Une fois le sac vidé avec autorité, je saisis une grosse carotte et dis : « Pas celle-ci, la naissance des feuilles doit être plus rétrécie ». Un signe de la tête acquiesce et me voici réconcilié avec l’allégresse. Tout cela n’est rien mais le goût de la vie, au quotidien, poursuit le défilé de petits riens. « Et dans mon âme il brûle encore à la façon d’un feu de bois ». Au seuil de la séparation polie mais aussitôt regrettée un éclair jailli de ses beaux yeux noirs m’a envoûté.

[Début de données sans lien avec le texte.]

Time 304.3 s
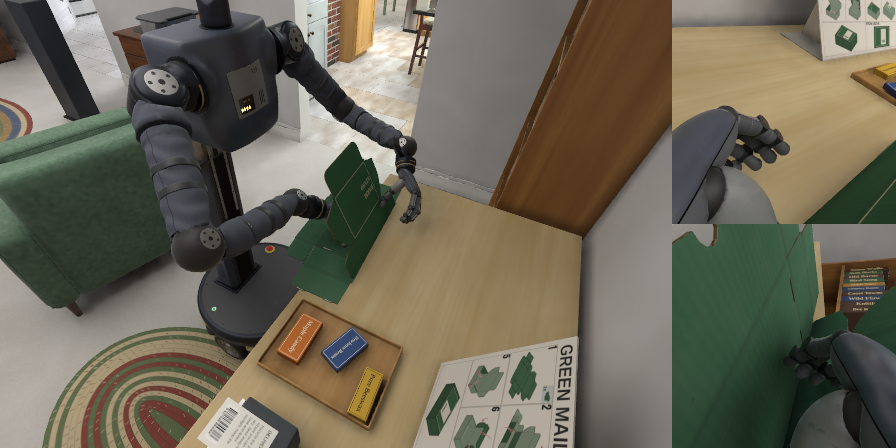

J’ai presqu’aimé cette inconnue l’espace d’une matinée.
Le prédicateur-violeur
Depuis, je crois dur comme fer à une chimère. L’amour seul pourrait sauver la terre de la haine sectaire, mère de toutes les guerres. Dévoilée ou cachée, la beauté « rend l’univers moins hideux et les instants moins lourds ». Dommage ! Ah si j’avais l’adresse de cette princesse ! Au moment où la belle souriait, une lettre assiégeait ma pensée : « Le noir te va si bien, mais ta splendeur source la mise en valeur de toutes les couleurs ».
La mini-jupe, le jean et la burqa mènent le même combat…
Plus tard, une fois revenu, hélas, à la maison de la raison, la méditation sociologique revient sur l’habillage trop pudique du sens érotique. Avec ou sans voile, fut-il intégral, scintillent les étoiles. De là provient l’éthos machiavélique de l’exciseur satanique. Son obscénité n’est plus à démontrer sous le qamis du vice. Parmi d’autres monstruosités, sa façon de peloter l’enfance désemparée fut au principe de la gouvernance vomie par la part indignée d’une population bipolarisée. Aucune spécificité soi-disant culturelle ne saurait valider l’immolation d’une gamine sur l’autel du prédicateur-violeur et, de surcroit exciseur.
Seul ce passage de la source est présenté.